Por todo lo anterior, nos sumamos a las voces de que desde la sociedad civil y la academia exigen que la nueva Fiscalía no herede los vicios de la actual Procuraduría:

• Nos oponemos al pase automático del actual procurador. Por ningún motivo Raúl Cervantes, o cualquier otra persona ligada a los intereses del poder, puede ser Fiscal General de la República. Ello significaría imponer a un guardaespaldas transexenal del actual régimen.

• El objetivo central del diseño de la ley orgánica de la Fiscalía General de la República debe ser construir una institución realmente autónoma, independiente y profesional, que responda con imparcialidad a la razón técnica de la ley y no a criterios de oportunidad política, que sea un pilar sólido del Estado de Derecho, la justicia, la seguridad pública y la gobernabilidad democrática.

• Es necesaria una reforma integral al artículo 102 que contemple los aspectos mínimos para garantizar la autonomía, independencia, funcionalidad operativa, personal calificado y suficiente, transparencia y rendición de cuentas de la Fiscalía General.

• Las leyes para regular la Fiscalía General deben ser resultado de un amplio debate técnico, informado, transparente y con una importante participación de la sociedad civil.

• El proceso para la selección y designación del Fiscal General de la República tiene que ser modificado de tal suerte que incorpore de manera expresa las garantías de idoneidad, publicidad, transparencia y participación de la sociedad civil en todo el proceso de selección, asegurando que la persona elegida no tenga filiación partidista y cuente con una reconocida trayectoria de honestidad, congruencia e imparcialidad; en suma, alguien a quien no le tiemble la mano para hacer aplicar la ley a quien la haya violado, sea quien sea.
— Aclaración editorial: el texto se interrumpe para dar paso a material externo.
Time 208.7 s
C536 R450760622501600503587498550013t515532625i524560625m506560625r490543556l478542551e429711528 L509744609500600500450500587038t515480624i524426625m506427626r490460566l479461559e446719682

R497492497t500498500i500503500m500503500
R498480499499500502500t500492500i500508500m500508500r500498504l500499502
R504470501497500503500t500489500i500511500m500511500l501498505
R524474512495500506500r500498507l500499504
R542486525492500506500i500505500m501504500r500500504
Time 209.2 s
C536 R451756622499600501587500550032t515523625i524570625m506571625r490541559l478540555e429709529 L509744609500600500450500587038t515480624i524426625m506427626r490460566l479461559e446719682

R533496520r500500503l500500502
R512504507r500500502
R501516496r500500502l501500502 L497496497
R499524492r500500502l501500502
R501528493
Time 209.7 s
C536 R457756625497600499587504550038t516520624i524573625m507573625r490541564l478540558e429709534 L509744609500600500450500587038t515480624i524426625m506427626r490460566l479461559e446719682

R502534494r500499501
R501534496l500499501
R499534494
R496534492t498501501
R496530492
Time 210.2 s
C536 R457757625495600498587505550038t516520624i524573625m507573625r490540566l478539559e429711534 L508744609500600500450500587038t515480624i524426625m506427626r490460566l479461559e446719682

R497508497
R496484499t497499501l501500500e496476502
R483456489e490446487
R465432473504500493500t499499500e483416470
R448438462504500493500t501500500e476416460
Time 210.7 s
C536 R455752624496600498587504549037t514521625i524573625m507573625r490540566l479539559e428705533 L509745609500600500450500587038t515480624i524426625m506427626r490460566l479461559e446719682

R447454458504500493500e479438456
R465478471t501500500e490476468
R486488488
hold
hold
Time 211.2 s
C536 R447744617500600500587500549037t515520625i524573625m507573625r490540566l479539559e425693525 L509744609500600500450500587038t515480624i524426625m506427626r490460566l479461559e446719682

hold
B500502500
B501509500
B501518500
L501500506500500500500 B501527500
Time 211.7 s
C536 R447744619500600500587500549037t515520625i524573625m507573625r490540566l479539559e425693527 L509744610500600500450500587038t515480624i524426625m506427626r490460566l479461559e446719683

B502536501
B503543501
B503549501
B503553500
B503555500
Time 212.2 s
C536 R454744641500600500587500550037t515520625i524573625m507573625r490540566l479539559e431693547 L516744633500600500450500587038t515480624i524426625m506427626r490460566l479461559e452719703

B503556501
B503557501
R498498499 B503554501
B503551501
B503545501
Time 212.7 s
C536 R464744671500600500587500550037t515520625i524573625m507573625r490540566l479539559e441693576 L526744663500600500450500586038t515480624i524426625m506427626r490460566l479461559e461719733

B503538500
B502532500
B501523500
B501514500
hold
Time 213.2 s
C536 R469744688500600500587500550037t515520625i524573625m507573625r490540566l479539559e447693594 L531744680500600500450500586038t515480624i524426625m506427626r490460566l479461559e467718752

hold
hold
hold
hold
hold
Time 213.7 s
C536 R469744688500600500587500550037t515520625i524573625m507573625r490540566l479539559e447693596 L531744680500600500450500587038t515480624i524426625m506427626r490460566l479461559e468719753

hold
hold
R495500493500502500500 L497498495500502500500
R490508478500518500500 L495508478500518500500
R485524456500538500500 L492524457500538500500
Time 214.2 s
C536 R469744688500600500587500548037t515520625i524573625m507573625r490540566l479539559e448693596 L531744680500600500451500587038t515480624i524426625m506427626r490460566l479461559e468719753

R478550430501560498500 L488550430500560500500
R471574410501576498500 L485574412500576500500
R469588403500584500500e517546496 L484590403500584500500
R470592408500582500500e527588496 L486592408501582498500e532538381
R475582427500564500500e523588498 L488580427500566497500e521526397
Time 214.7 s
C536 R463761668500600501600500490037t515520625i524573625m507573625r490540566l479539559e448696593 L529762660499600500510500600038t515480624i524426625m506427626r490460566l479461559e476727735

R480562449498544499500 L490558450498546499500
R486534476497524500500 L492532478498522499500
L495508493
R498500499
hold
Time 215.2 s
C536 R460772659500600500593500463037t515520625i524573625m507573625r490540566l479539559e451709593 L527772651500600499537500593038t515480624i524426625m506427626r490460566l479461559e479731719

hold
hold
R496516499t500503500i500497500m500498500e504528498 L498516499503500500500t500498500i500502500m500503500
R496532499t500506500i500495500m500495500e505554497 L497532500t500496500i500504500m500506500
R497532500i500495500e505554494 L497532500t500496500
La Fiscalía General de la República es pieza esencial del Sistema Nacional Anticorrupción. Adquiere mayor relevancia debido a que por una deficiencia en el diseño legislativo, la Fiscalía Anticorrupción estará totalmente subordinada a ella. Por ello, si bien conviene evitar que el fiscal anticorrupción sea un alfil del régimen, es mucho más importante que el fiscal general sea autónomo y honesto.

Así pues, hacemos un llamado al Senado de la República a que actúe con responsabilidad. Su disyuntiva es configurar una Fiscalía General fuerte y sólida que contrarreste la corrupción y erradique la impunidad, o bien cargar con la ignominia de haber conservado el manto de impunidad que protege a los poderosos.

Las sociedades de Chihuahua, de Veracruz y de Quintana Roo impidieron que los entonces gobernadores César Duarte, Javier Duarte y Roberto Borge aseguraran su impunidad con mecanismos similares. Si los senadores no escuchan la voz de la ciudadanía y permiten el pase automático del actual procurador o la imposición de alguien cuya misión sea cuidar las espaldas del presidente de la República y su camarilla, habrán perpetrado un golpe inaceptable contra la construcción de un Estado democrático de derecho y se habrán colocado del lado de la impunidad que este régimen pretende perpetuar.